The only way to solve this securely is to make a tier between the client and your MySQL database, and make sure that you control this so that it is only possible to make 'legal' changes.
Just write the code accordingly so that the user doesn't have any chance to modify the database? I.e. the code doesn't execute any INSERT or UPDATE and/or controls the access based on a login/role.
I honestly really don't forsee any problems here, or the code must be prone to SQL injection attacks.
Update: The above answer is actually irrelevant since the question is clarified. Turning into Community Wiki.
First off, I realize that there is no such thing as a perfectly secure solution (and even if there were, its usability would be crap).
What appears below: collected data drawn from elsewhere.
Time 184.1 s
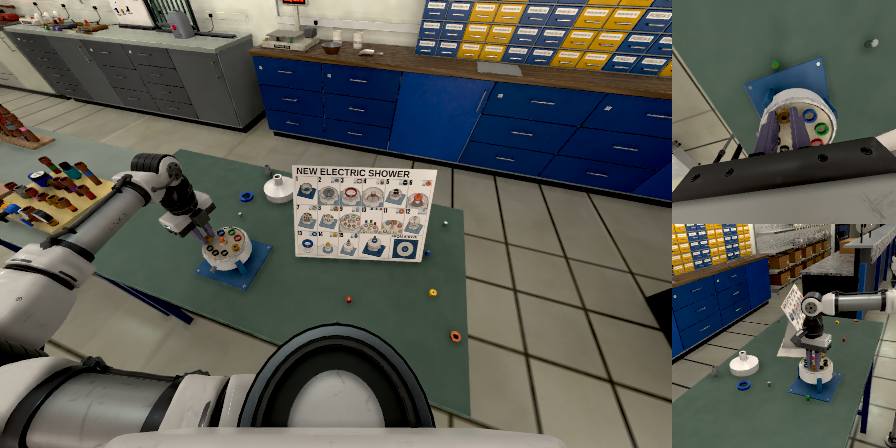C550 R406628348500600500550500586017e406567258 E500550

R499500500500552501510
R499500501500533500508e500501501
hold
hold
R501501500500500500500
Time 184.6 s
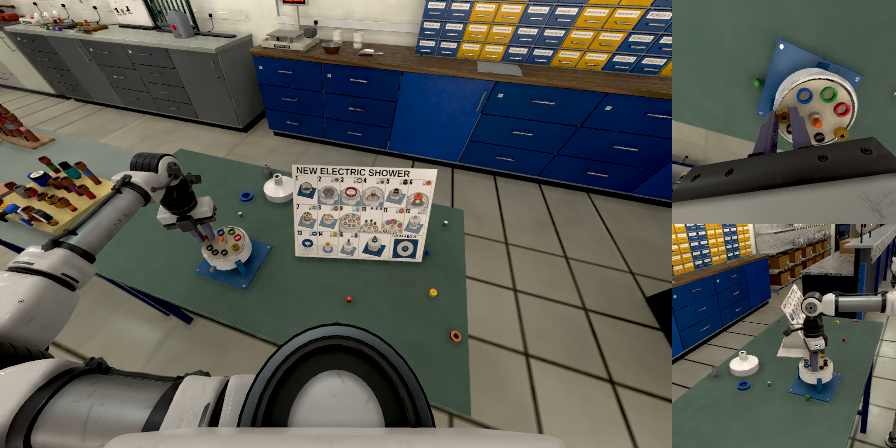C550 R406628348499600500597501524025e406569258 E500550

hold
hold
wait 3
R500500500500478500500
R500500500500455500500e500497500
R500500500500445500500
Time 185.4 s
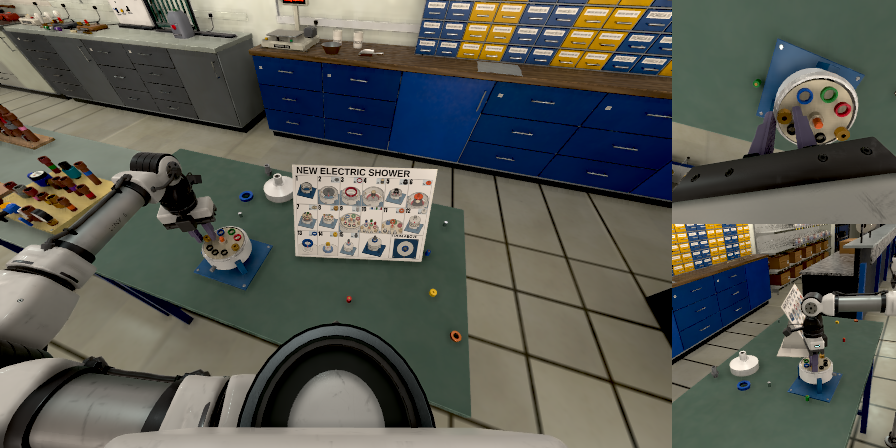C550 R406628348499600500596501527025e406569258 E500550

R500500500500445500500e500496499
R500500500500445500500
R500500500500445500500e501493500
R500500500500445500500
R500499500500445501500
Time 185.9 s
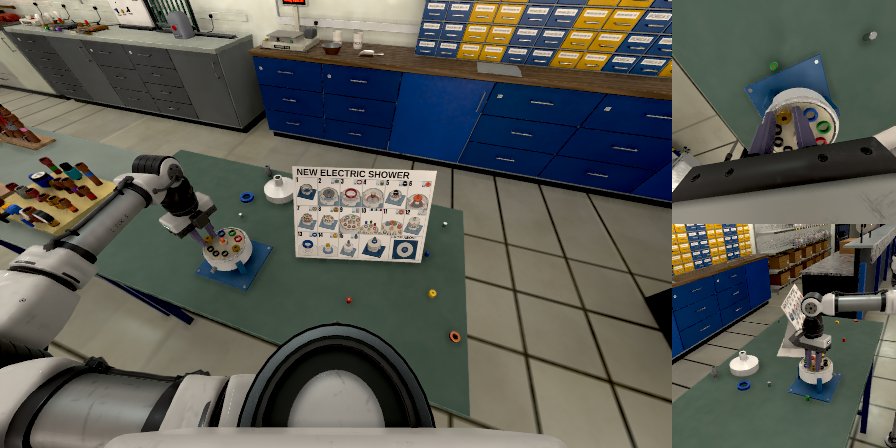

That said, how do you protect your MySQL database from being compromised by someone downloading your code and picking through it? Based on my experience with PHP, it seems obligatory to store it within the code at some point or another, which sends up flags for me. I can see where refactoring to obfuscate variable, constant, and (user-defined) function names could be beneficial, but in the end it'd still be possible to trace through it and find the file with the DB login information.
Ideas?
Usually the MySQL auth information is stored in an external configuration file. The MySQL user used by the web-based app is given limited permissions such as SELECT, INSERT, UPDATE, DELETE and not given permissions such as ALTER, DROP, DELETE. If you want to release the code to the public you would not include your private config file, but a generic/instructional/minimal config file instead.
Storing the MySQL auth info in an encrypted format is somewhat silly, as you'd need to store the private key / unencryption locally as well. If it is trivial for an unauthenticated user to view the code or configuration files on your server the problem isn't the code - it's your server setup & config.
Security can be assisted by storing any hard-coded information (in config files or scripts) outside of the web-root, and by suppressing (on the production code) error messages. That way, hopefully, your users won't see that userValidate() expects exactly three paramaters.
pygorex1 is correct, you should use external configuration files where "external" means a file outside the web root. So even if there would be a configuration error in your web server which would allow the user to see your source code, they would not be able to see the database credentials since they cannot be accessed directly via the browser.
pygorex1 is also right on the user permissions. Limiting the mysql user's access to a minimum is always preferred. Even if a hacker would get the your mysql password and username, he would not be able to do significant damage if the user permissions are only limited to eg SELECT-queries. One thing he forgot to mention was that the mysql user should only be allowed to log in from localhost (or from whatever host the web application is on), never use wildcards in the allowed hosts.